Decision Tree Classifier in Python and Scikit-Learn

Decision Tree Classifier for building a classification model using Python and Scikit

Decision Tree Classifier is a classification model that can be used for simple classification tasks where the data space is not huge and can be easily visualized. Despite being simple, it is showing very good results for simple tasks and outperforms other, more complicated models.

Article Overview:

  • Decision Tree Classifier Dataset
  • Decision Tree Classifier in Python with Scikit-Learn
  • Decision Tree Classifier – preprocessing
  • Training the Decision Tree Classifier model
  • Using our Decision Tree model for predictions
  • Decision Tree Visualisation

Decision Tree Classifier Dataset

Recently I’ve created a small dummy dataset to use for simple classification tasks. I’ll paste the dataset here again for your convenience.
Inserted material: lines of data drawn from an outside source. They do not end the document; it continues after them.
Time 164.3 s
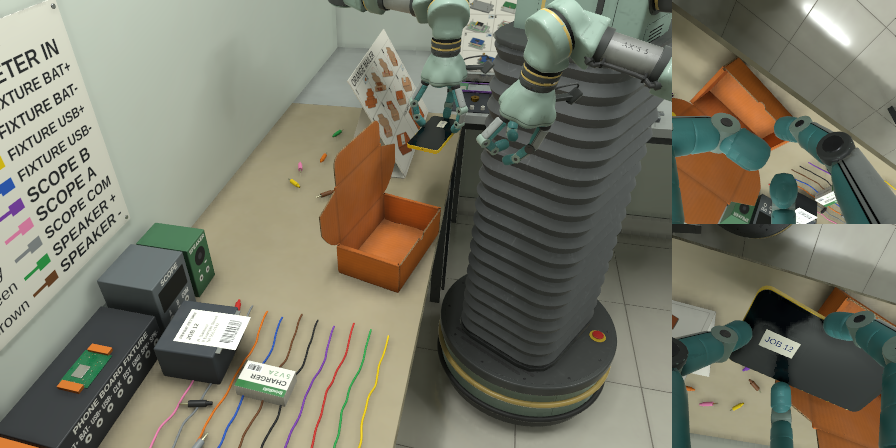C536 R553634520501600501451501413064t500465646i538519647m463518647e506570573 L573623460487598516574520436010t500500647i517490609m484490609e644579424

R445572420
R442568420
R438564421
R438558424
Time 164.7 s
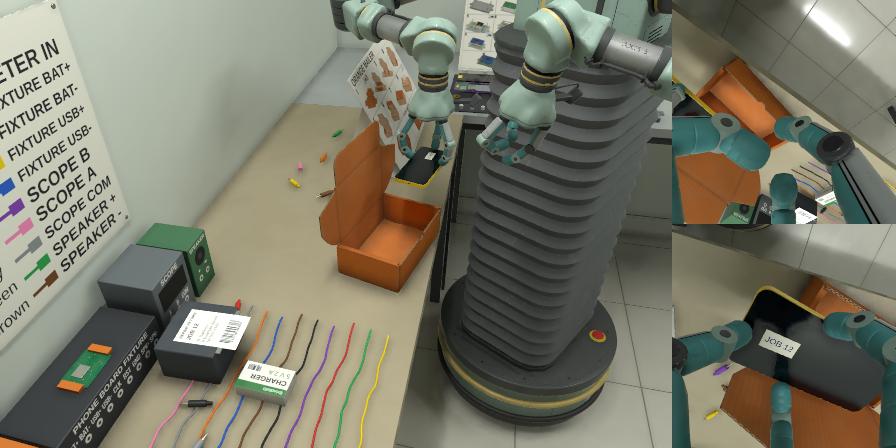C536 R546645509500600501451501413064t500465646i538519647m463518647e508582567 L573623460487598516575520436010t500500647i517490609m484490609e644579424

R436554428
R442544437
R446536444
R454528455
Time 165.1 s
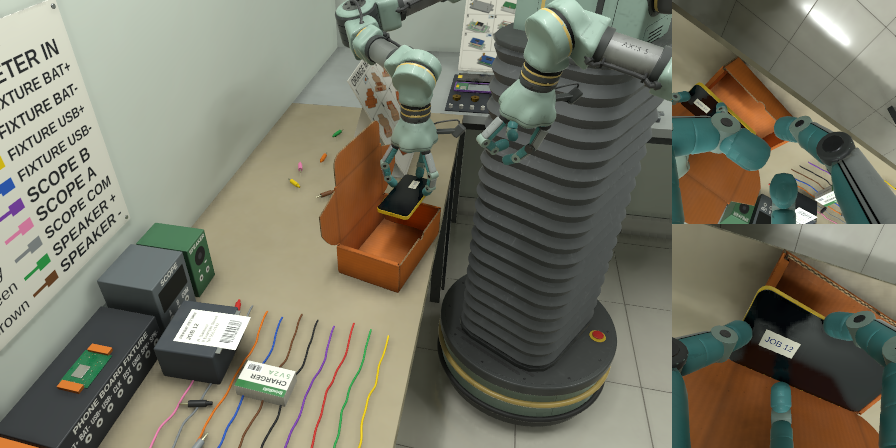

Decision Tree Classifier - training data
Decision Tree Classifier – training data

The purpose of this data is, given 3 facts about a certain moment(the weather, whether it is a weekend or a workday or whether it is morning, lunch or evening), can we predict if there’s a traffic jam in the city?

Decision Tree Classifier in Python with Scikit-Learn

We have 3 dependencies to install for this project, so let’s install them now. Obviously, the first thing we need is the scikit-learn library, and then we need 2 more dependencies which we’ll use for visualization.

pip3 install scikit-learn
pip3 install matplotlib
pip3 install pydotplus

Decision Tree Classifier – installing dependencies

Now let’s import what we need from these packages.

from sklearn import preprocessing
from sklearn import tree
from IPython.display import Image
import pydotplus

Decision Tree Classifier – importing dependencies

def getWeather():
    return ['Clear', 'Clear', 'Clear', 'Clear', 'Clear', 'Clear',
            'Rainy', 'Rainy', 'Rainy', 'Rainy', 'Rainy', 'Rainy',
            'Snowy', 'Snowy', 'Snowy', 'Snowy', 'Snowy', 'Snowy']

def getTimeOfWeek():
    return ['Workday', 'Workday', 'Workday',
            'Weekend', 'Weekend', 'Weekend',
            'Workday', 'Workday', 'Workday',
            'Weekend', 'Weekend', 'Weekend',
            'Workday', 'Workday', 'Workday',
            'Weekend', 'Weekend', 'Weekend']

def getTimeOfDay():
    return ['Morning', 'Lunch', 'Evening',
            'Morning', 'Lunch', 'Evening',
            'Morning', 'Lunch', 'Evening',
            'Morning', 'Lunch', 'Evening',
            'Morning', 'Lunch', 'Evening',
            'Morning', 'Lunch', 'Evening',
            ]

def getTrafficJam():
    return ['Yes', 'No', 'Yes',
            'No', 'No', 'No',
            'Yes', 'Yes', 'Yes',
            'No', 'No', 'No',
            'Yes', 'Yes', 'Yes',
            'Yes', 'No', 'Yes'
            ]

Decision Tree Classifier – loading the data

Decision Tree Classifier – preprocessing

We know that computers have a really hard time when dealing with text and we can make their lives easier by converting the text to numerical values.

Label Encoder

We will use this encoder provided by scikit to transform categorical data from text to numbers. If we have n possible values in our dataset, then LabelEncoder model will transform it into numbers from 0 to n-1 so that each textual value has a number representation.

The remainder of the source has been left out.